Glad it was helpful! These are problems everyone can be watching for!
Hi Lisa: Thank you for the great post. I'm still honing my deep POV skills and this is so useful!
Awesome! Are you enjoying deep POV or finding it a slog?
This need for emotion on the page is true even when the POV isn't deep. The hardest part about it for me is trusting the reader to get it. I think reader age comes into play here too. I write for kids and teens who may not have the experience with certain emotional cues. This is where a critique partner comes in. If the adults don't get it, possibly a kid won't either. (Some things, the kids will get more than the adults.)
Yes - less so for YA but definitely for MG for sure. However, kids are great observers. They pic up on body language cues pretty quickly even if they can’t articulate what they’re taking in.
Very nice Lisa. Good hints. Must deep POV always be about emotion? "My mind flooded with possible rejoinders. 'Yes,' 'maybe,' 'impossible.' Which one to choose?"
Deep POV isn’t about emotion.
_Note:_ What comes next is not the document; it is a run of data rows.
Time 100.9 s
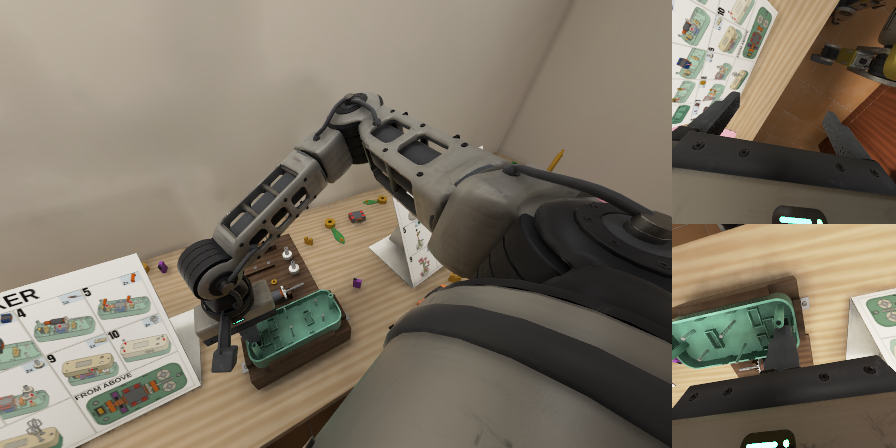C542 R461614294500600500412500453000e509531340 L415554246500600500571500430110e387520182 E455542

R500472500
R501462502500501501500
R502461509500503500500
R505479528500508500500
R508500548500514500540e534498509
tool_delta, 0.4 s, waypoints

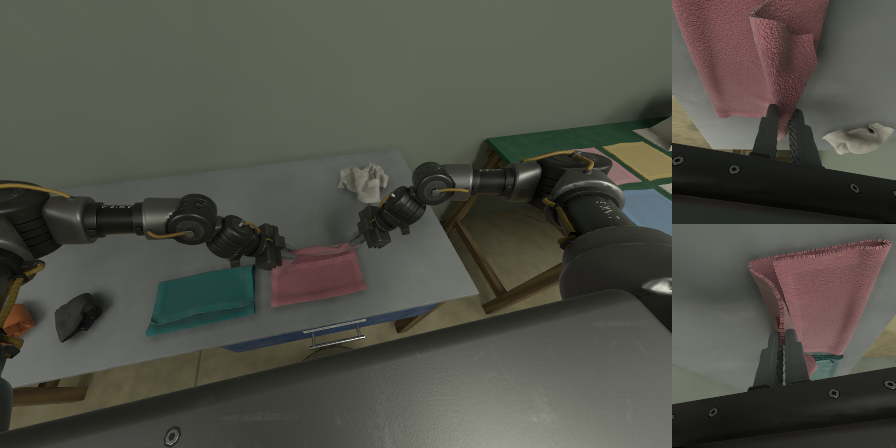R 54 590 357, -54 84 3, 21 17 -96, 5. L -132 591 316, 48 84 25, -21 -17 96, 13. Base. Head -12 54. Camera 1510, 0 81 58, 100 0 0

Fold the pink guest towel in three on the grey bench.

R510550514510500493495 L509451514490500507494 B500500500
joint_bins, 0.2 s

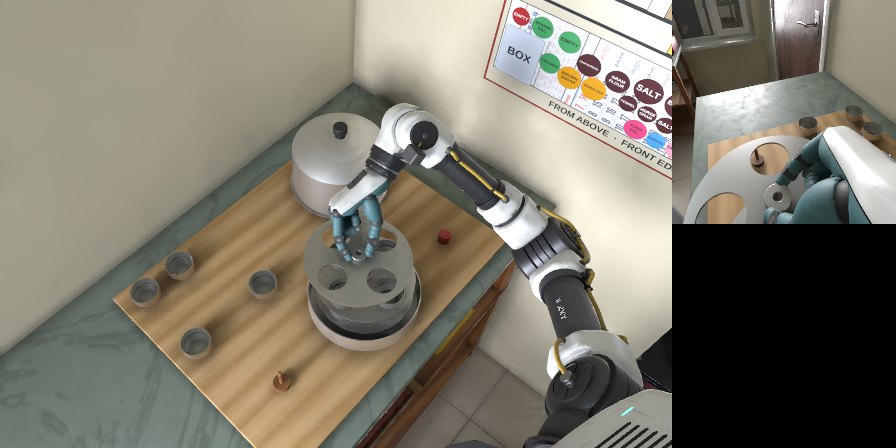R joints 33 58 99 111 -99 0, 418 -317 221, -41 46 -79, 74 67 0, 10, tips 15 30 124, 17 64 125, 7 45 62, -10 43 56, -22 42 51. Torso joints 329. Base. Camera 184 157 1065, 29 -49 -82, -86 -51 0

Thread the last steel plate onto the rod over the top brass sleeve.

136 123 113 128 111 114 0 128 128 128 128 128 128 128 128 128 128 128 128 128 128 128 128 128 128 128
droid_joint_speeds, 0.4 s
Any viewpoint done well can get curious about and compellingly explore emotions in a story. The difference is how immersive is the character’s emotional journey? How much do you employ the author/narrator voice to do that? Deep POV wants to completely remove the author/narrator voice.
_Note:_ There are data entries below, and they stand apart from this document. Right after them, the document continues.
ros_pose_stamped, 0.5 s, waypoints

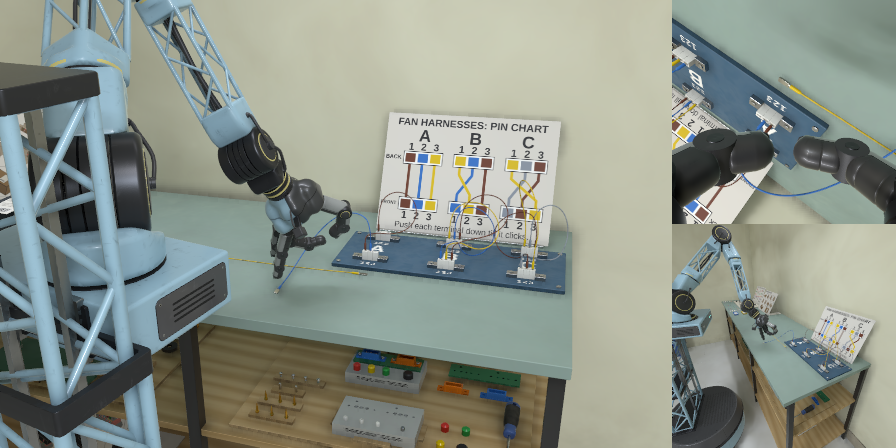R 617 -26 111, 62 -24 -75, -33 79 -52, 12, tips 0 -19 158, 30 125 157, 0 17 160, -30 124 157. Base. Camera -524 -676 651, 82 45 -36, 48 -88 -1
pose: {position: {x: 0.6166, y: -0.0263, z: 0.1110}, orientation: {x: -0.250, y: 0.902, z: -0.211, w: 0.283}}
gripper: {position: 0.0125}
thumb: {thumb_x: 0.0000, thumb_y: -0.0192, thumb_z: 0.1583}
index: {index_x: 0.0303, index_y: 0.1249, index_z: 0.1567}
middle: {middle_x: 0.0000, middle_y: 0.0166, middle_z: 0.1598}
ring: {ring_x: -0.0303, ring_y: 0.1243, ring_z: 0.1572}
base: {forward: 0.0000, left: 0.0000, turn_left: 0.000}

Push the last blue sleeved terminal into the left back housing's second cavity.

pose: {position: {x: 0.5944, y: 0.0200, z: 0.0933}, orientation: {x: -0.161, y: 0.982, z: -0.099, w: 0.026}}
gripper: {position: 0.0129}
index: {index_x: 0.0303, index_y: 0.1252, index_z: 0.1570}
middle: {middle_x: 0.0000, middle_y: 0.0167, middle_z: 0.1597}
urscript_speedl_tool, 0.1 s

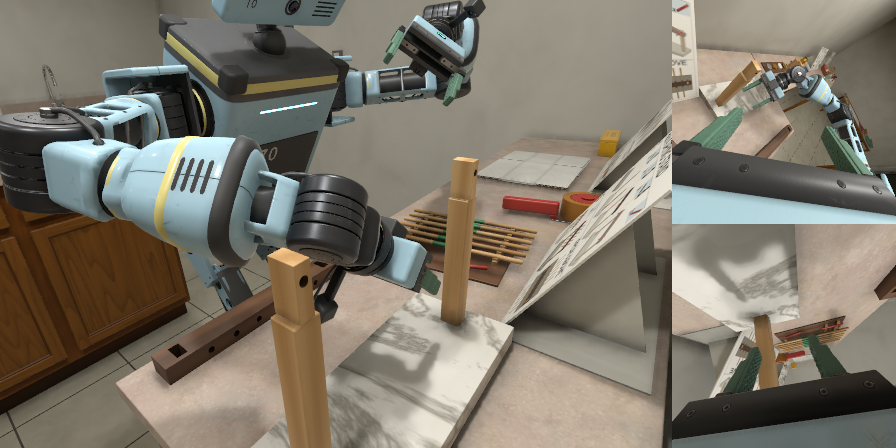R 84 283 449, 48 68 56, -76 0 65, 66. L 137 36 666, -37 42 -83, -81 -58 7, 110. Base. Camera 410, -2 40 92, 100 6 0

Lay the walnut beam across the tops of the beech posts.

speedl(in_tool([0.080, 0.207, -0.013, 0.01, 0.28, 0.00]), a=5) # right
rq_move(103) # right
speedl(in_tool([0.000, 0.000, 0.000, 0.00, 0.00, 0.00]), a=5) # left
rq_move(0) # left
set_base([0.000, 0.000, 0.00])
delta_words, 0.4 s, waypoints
This post really clarified for me why so many newer writers struggle with Deep POV. I was in that group that initially learned more about three-act structure and pretty sentences than they did about emotion on the page. It's like how an oncologist only sees cancer because that's what they're looking for.
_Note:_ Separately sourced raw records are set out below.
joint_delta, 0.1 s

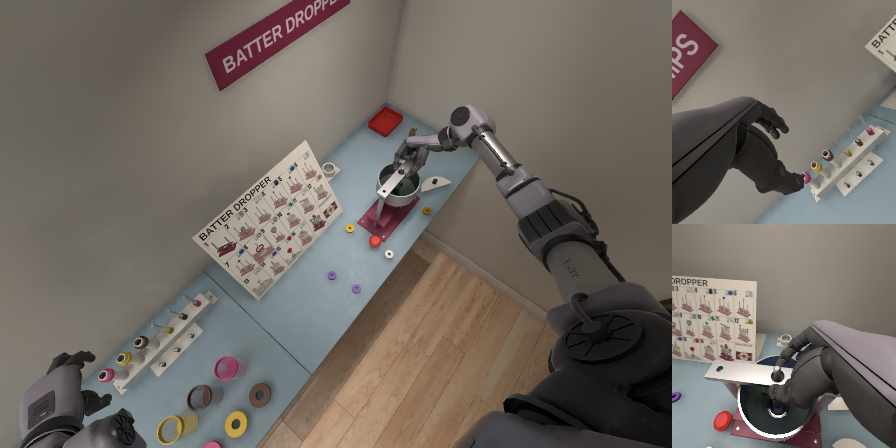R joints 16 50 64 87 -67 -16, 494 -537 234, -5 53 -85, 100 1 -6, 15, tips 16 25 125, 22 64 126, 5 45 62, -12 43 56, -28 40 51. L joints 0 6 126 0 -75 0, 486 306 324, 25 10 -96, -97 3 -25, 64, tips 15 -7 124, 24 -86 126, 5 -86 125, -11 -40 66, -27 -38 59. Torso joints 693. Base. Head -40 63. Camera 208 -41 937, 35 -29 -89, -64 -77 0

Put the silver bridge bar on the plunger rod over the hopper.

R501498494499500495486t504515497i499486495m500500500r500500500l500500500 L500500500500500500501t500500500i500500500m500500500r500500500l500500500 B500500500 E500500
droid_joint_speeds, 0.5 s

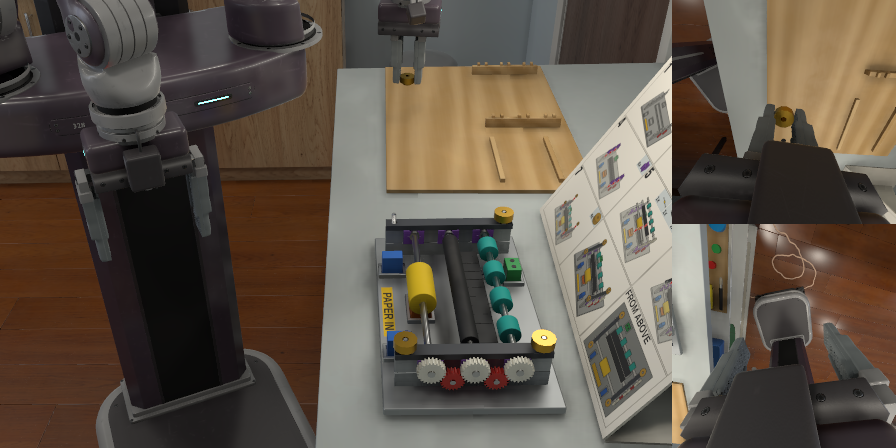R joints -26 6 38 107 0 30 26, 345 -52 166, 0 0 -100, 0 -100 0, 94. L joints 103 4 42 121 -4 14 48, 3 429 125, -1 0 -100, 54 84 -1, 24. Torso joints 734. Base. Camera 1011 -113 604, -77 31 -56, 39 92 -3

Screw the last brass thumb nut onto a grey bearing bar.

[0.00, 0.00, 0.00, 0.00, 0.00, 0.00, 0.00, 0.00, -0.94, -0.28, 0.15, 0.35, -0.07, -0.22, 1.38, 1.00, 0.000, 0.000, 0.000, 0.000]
The training to get emotion onto the page didn't come until almost two decades after I started writing. Deep POV got easier at that point, because I could finally see how to do it.
Yes. It’s not about the kind of story you want to tell, the genre, first or third person or past or present tense. The learning curve is capturing the lived experience of the character immersively.
great advice
Wow! Wow! Wow!
Thank you, Lisa.
I can get my writing into Deep POV, but staying there, building a more solid arc to get there, has always been my challenge. You succinctly hit the head on the proverbial nail on each of your points. THANK YOU! THANK YOU! THANK YOU!